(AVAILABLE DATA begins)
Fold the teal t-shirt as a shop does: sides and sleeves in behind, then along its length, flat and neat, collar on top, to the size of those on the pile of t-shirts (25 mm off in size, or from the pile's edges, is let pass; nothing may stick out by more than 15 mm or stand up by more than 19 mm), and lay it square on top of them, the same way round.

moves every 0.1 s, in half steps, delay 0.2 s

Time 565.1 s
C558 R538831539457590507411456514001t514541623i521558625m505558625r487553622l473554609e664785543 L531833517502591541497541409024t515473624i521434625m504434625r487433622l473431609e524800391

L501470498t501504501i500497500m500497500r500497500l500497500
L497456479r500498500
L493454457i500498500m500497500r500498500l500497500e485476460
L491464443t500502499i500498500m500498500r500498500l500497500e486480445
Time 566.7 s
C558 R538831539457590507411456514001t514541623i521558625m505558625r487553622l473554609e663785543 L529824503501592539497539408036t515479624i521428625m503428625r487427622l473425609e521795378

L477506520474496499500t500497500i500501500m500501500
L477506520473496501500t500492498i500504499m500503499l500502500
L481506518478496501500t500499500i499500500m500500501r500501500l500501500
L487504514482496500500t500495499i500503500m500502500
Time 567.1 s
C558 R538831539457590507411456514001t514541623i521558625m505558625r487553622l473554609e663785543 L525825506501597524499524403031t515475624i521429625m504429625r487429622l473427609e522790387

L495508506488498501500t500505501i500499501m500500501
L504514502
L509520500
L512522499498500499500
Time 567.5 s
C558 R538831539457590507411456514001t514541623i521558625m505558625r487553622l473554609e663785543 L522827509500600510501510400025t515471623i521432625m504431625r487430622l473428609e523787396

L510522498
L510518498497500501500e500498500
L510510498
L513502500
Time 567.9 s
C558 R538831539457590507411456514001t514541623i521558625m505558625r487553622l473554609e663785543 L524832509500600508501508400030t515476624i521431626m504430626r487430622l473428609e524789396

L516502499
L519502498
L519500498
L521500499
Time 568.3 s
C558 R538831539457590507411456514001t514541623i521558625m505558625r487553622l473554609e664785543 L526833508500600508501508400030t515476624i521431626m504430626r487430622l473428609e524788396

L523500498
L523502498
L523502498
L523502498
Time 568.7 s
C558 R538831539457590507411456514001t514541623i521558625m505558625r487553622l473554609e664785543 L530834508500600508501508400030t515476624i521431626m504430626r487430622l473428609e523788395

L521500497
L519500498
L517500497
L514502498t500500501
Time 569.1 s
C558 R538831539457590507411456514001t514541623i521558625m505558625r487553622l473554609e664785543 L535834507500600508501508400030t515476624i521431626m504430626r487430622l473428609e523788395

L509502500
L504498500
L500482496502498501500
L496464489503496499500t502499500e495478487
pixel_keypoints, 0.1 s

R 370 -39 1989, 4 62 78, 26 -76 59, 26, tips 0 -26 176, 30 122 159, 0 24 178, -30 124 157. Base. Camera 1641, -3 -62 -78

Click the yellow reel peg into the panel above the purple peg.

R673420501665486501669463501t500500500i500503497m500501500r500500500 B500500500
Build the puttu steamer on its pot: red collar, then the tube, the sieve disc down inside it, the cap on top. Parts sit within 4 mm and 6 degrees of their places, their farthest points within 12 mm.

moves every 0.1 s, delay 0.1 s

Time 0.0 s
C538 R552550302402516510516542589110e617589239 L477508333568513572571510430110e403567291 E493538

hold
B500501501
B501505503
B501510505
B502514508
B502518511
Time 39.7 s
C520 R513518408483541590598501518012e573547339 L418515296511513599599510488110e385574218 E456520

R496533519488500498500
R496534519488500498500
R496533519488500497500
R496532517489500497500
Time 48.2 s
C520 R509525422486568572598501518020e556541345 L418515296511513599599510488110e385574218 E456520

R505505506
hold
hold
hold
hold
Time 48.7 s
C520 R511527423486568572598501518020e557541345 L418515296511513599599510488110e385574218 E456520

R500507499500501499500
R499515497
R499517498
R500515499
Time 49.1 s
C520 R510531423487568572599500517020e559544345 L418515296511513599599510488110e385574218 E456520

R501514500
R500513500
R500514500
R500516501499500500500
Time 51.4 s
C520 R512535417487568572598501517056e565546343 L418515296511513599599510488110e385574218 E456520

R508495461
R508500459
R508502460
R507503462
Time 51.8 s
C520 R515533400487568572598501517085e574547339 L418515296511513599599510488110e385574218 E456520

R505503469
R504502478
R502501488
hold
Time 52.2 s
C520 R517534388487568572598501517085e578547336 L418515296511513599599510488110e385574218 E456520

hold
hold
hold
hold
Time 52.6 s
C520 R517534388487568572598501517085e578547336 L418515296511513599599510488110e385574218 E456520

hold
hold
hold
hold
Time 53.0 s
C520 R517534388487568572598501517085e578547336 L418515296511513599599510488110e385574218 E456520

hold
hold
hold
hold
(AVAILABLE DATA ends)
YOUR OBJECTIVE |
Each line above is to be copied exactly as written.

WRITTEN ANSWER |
Fold the teal t-shirt as a shop does: sides and sleeves in behind, then along its length, flat and neat, collar on top, to the size of those on the pile of t-shirts (25 mm off in size, or from the pile's edges, is let pass; nothing may stick out by more than 15 mm or stand up by more than 19 mm), and lay it square on top of them, the same way round.

moves every 0.1 s, in half steps, delay 0.2 s

Time 565.1 s
C558 R538831539457590507411456514001t514541623i521558625m505558625r487553622l473554609e664785543 L531833517502591541497541409024t515473624i521434625m504434625r487433622l473431609e524800391

L501470498t501504501i500497500m500497500r500497500l500497500
L497456479r500498500
L493454457i500498500m500497500r500498500l500497500e485476460
L491464443t500502499i500498500m500498500r500498500l500497500e486480445
Time 566.7 s
C558 R538831539457590507411456514001t514541623i521558625m505558625r487553622l473554609e663785543 L529824503501592539497539408036t515479624i521428625m503428625r487427622l473425609e521795378

L477506520474496499500t500497500i500501500m500501500
L477506520473496501500t500492498i500504499m500503499l500502500
L481506518478496501500t500499500i499500500m500500501r500501500l500501500
L487504514482496500500t500495499i500503500m500502500
Time 567.1 s
C558 R538831539457590507411456514001t514541623i521558625m505558625r487553622l473554609e663785543 L525825506501597524499524403031t515475624i521429625m504429625r487429622l473427609e522790387

L495508506488498501500t500505501i500499501m500500501
L504514502
L509520500
L512522499498500499500
Time 567.5 s
C558 R538831539457590507411456514001t514541623i521558625m505558625r487553622l473554609e663785543 L522827509500600510501510400025t515471623i521432625m504431625r487430622l473428609e523787396

L510522498
L510518498497500501500e500498500
L510510498
L513502500
Time 567.9 s
C558 R538831539457590507411456514001t514541623i521558625m505558625r487553622l473554609e663785543 L524832509500600508501508400030t515476624i521431626m504430626r487430622l473428609e524789396

L516502499
L519502498
L519500498
L521500499
Time 568.3 s
C558 R538831539457590507411456514001t514541623i521558625m505558625r487553622l473554609e664785543 L526833508500600508501508400030t515476624i521431626m504430626r487430622l473428609e524788396

L523500498
L523502498
L523502498
L523502498
Time 568.7 s
C558 R538831539457590507411456514001t514541623i521558625m505558625r487553622l473554609e664785543 L530834508500600508501508400030t515476624i521431626m504430626r487430622l473428609e523788395

L521500497
L519500498
L517500497
L514502498t500500501
Time 569.1 s
C558 R538831539457590507411456514001t514541623i521558625m505558625r487553622l473554609e664785543 L535834507500600508501508400030t515476624i521431626m504430626r487430622l473428609e523788395

L509502500
L504498500
L500482496502498501500
L496464489503496499500t502499500e495478487
pixel_keypoints, 0.1 s

R 370 -39 1989, 4 62 78, 26 -76 59, 26, tips 0 -26 176, 30 122 159, 0 24 178, -30 124 157. Base. Camera 1641, -3 -62 -78

Click the yellow reel peg into the panel above the purple peg.

R673420501665486501669463501t500500500i500503497m500501500r500500500 B500500500
Build the puttu steamer on its pot: red collar, then the tube, the sieve disc down inside it, the cap on top. Parts sit within 4 mm and 6 degrees of their places, their farthest points within 12 mm.

moves every 0.1 s, delay 0.1 s

Time 0.0 s
C538 R552550302402516510516542589110e617589239 L477508333568513572571510430110e403567291 E493538

hold
B500501501
B501505503
B501510505
B502514508
B502518511
Time 39.7 s
C520 R513518408483541590598501518012e573547339 L418515296511513599599510488110e385574218 E456520

R496533519488500498500
R496534519488500498500
R496533519488500497500
R496532517489500497500
Time 48.2 s
C520 R509525422486568572598501518020e556541345 L418515296511513599599510488110e385574218 E456520

R505505506
hold
hold
hold
hold
Time 48.7 s
C520 R511527423486568572598501518020e557541345 L418515296511513599599510488110e385574218 E456520

R500507499500501499500
R499515497
R499517498
R500515499
Time 49.1 s
C520 R510531423487568572599500517020e559544345 L418515296511513599599510488110e385574218 E456520

R501514500
R500513500
R500514500
R500516501499500500500
Time 51.4 s
C520 R512535417487568572598501517056e565546343 L418515296511513599599510488110e385574218 E456520

R508495461
R508500459
R508502460
R507503462
Time 51.8 s
C520 R515533400487568572598501517085e574547339 L418515296511513599599510488110e385574218 E456520

R505503469
R504502478
R502501488
hold
Time 52.2 s
C520 R517534388487568572598501517085e578547336 L418515296511513599599510488110e385574218 E456520

hold
hold
hold
hold
Time 52.6 s
C520 R517534388487568572598501517085e578547336 L418515296511513599599510488110e385574218 E456520

hold
hold
hold
hold
Time 53.0 s
C520 R517534388487568572598501517085e578547336 L418515296511513599599510488110e385574218 E456520

hold
hold
hold
hold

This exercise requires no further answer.